The logical connections depicted in FIG. 2 include a local area
network (LAN) 171 and a wide area network (WAN) 173, but may also
include other networks. Such networking environments are
commonplace in offices, enterprise-wide computer networks,
intranets and the Internet.
[0035] When used in a LAN networking environment, the computer 110
is connected to the LAN 171 through a network interface or adapter
170. When used in a WAN networking environment, the computer 110
typically includes a modem 172 or other means for establishing
communications over the WAN 173, such as the Internet. The modem
172, which may be internal or external, may be connected to the
system bus 121 via the user input interface 160, or other
appropriate mechanism. In a networked environment, program modules
depicted relative to the computer 110, or portions thereof, may be
stored in the remote memory storage device. By way of example, and
not limitation, FIG. 3 illustrates remote application programs 185
as residing on memory device 181. It will be appreciated that the
network connections shown are exemplary and other means of
establishing a communications link between the computers may be
used.
[0036] Stateful Applications
[0037] Stateful application components can begin and end
transactions, and, because these components have a state outside of
transactions (and a state that persists across system failures),
they can recognize transaction error codes, and act on them
accordingly. For example, such an application can test the error
code and decide whether to re-execute the transaction or change
input parameters before re-execution, and can decide at what point
to abandon the effort and itself return an error code describing
what has happened.
[0038] Stateful application components can be recovered (have their
state re-created) by logging non-deterministic events, and
replaying those events during recovery. Between the logged events,
the application itself can be re-executed because the
non-deterministic events have been made deterministic by logging
and subsequently replaying the now deterministic events from the
log. Such components are called piece-wise deterministic (PWD)
components.
[0039] Replay after failure involves a different process and thread
than used by the original execution. Therefore, objects are
virtualized by providing logical identifiers for them that are
independent of how the objects are mapped to processes or threads.

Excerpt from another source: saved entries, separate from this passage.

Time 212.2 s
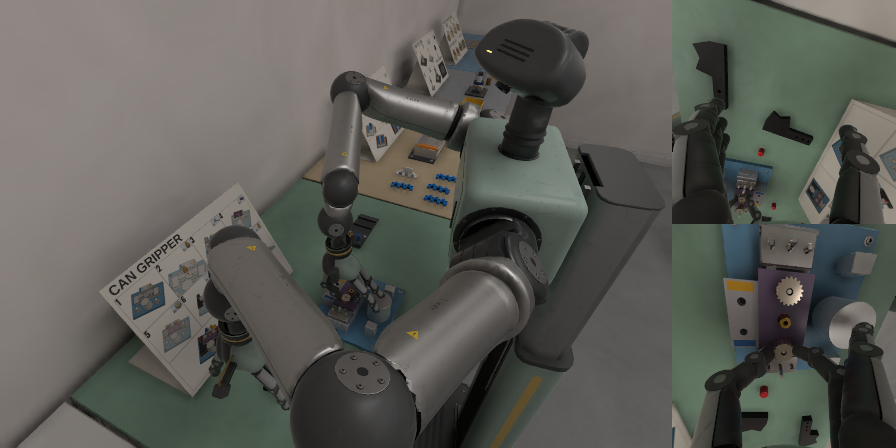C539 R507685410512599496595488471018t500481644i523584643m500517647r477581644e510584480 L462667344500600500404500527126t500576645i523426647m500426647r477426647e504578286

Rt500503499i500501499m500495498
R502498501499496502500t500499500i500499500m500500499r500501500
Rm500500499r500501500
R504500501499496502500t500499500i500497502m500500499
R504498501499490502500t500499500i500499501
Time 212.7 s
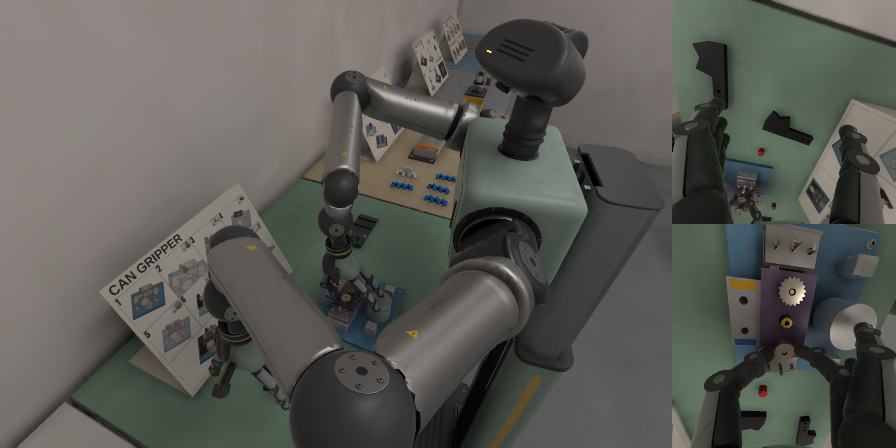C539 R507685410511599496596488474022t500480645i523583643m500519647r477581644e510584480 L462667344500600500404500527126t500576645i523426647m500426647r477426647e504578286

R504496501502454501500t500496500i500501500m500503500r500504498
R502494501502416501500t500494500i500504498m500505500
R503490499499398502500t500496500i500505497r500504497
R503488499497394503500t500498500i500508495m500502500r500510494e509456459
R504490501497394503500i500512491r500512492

A logical identifier identifies the class code and the persistent
state of an instance. During execution, these persistent logical
identifiers are mapped to the specific threads and processes
realizing the objects.
[0040] Transparent persistence is achieved with the use of virtual
components. Virtual components isolate an application from physical
component failure. Virtual components are saved during processing,
and after a failure, physical components are re-mapped using the
saved virtual components.
[0041] Component Execution
[0042] In order to perform component recovery (via replay), the
present invention logs, during normal execution, information
sufficient to re-create a component and recover its state to the
last logged interaction. An activation hook (interception code
invoked during component creation) is implemented that logs
information related to component creation, and policy functions
(interception code invoked during method calls and returns) are
implemented that log interactions (calls and responses) between
client and server components. Each component is associated with a
context that defines the boundary at which interception takes
place.
[0043] FIG. 4 illustrates the position and relationship of various
functional elements of a component-based application running in
accordance with the present invention. The elements 200 and 220 can
be any component, such as that acting as a client, server, or both,
and that the invention should not be limited to the recovery of
components acting in the role of a server responding to requests
from other client components. For simplicity, it is assumed that
the client 200 and server 220 are disposed in different processes
or machines, so there are two different component runtimes (a
client-side component runtime 202 and server-side component runtime
222), along with a proxy 209 and a stub 211.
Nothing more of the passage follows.